出会った当初こそ頑なな部分もあったが、わだかまりさえ解ければいつもエルザを気遣い、思いやってくれた。家が決めた婚約者であるのに、本当に大切にしてくれるのだ。
優しく、温厚で、栄えある王国騎士団の一員である。聡明であり、かつて英雄の一人を輩出したベルネット家の生まれで、容姿も端麗だ。加えて、今度は彼自身が勇者と呼ばれるようになった。
文句のつけどころのない、出来過ぎた婚約者だった。
誰もが彼に惹かれるだろう。エルザが常々そう考えてしまうくらいには、ルーフェンは彼女にとってもったいない婚約者だった。
だから、エルザにはいつも焦りがあった。彼に相応しい婚約者とはなれずとも、彼の負担にはならない存在でありたい。
けれど、もしも。もしもルーフェンに心から愛する人ができたとしたら、エルザはその存在自体が彼の邪魔になるのだと、今になって気付いてしまった。
気付いて、そのことに傷つくのを自覚して、エルザはどうしようもないほど自身に対し失望した。
ルーフェンが生きていてくれればそれだけでいい、とずっと祈り続けてきた。それなのに、エルザは胸を引き裂かれるような心地になってしまったのだ。
彼に寄り添う王女の姿を遠目に見て、誰もが望む物語の結末を見て、泣き叫びたいほどの悲しみを覚えた。
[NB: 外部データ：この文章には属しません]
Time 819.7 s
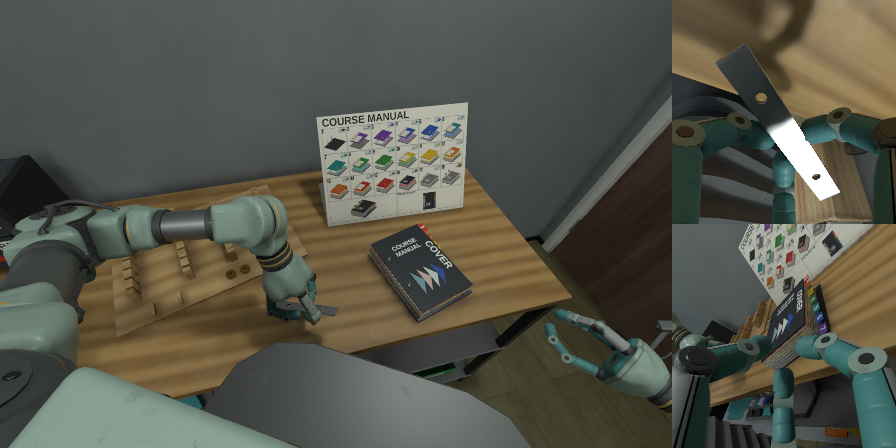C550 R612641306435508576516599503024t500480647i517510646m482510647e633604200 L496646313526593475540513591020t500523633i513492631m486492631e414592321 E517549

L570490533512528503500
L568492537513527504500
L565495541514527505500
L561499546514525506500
エルザは自身の浅ましさが、辛くて悲しくて仕方がなかった。
「初めまして、エルザさん! 僕は魔女、トレーネの一番弟子、ハイディ。どうぞ、以後お見知りおきを」
そんなエルザのもとに、鮮やかな太陽の光のような少女が現れた。
淡い色をした赤い髪は驚くほど短く、ようやく肩にかかり始めた程度の長さしかない。灰色の丸く大きな瞳が、人懐っこそうにエルザを見つめる。エルザの一つ、二つ年下だろう。表情をくるくると変える愛らしい面立ちには、あどけなさがあった。
「あっ……あ! 御前を失礼いたします! 王女殿下」
「そんな堅苦しいのはやめてほしいな。慣れていないんだ。正直王女と言われてもピンとこないし、身を隠すためと言って男として育てられたから、ガサツな自覚もあるしね」
もっと気軽にハイディと呼んでくれ、とこの国の王族たる少女はあまりにも気安く微笑む。そうは言われても、本当に呼んでもいいのか、それとも遠慮するべきなのか、エルザは自身の取るべき態度に迷う。
それに助け舟を出してくれたのは、ハイディを王都のグラーフェ邸まで連れてきたルーフェンだった。
「あまりエルザを困らなせないでくれ。君が会ってみたいと我儘を言うから連れてきたんだ」
「いいじゃないか。ルーフェンの婚約者が王都にいると聞けば、興味が芽生えるのは自然の成り行きだよ」
反射的に体を震わせそうになって、エルザは必死に堪えた。どうして、ハイディがエルザに興味を持つのだろう。悪い想像をしては必死に振り払い、何とか笑顔を貼りつける。
「ね? エルザさんも。せっかく王宮を抜け出したんだから、堅苦しいのはなしにしよう。僕と遊んでくれると嬉しいな」
とても王女殿下とは思えない気安さで、ハイディは笑いかける。気位の高さはない代わりに、気安くどうにも憎めない印象の少女だった。
「はい……あの、私でよろしければ」
「君がいいんだよ。ルーフェンが何度も君の話をするから、すっかり興味津々なんだ」
「ハイディ、余計なことは言わないでくれ」
王女殿下の名をルーフェンが呼び捨てたことに、エルザは驚愕した。彼は社交的だが礼節を弁えた人間だ。そんな彼が、婚約者であるエルザや親族以外の女性を呼び捨てにする姿を初めて見た。
「そう眉間に皺を寄せなくてもいいじゃないか」
からからとハイディが笑う。彼のその態度を当たり前のことのように受け止める彼女からは、確かな親しさを感じた。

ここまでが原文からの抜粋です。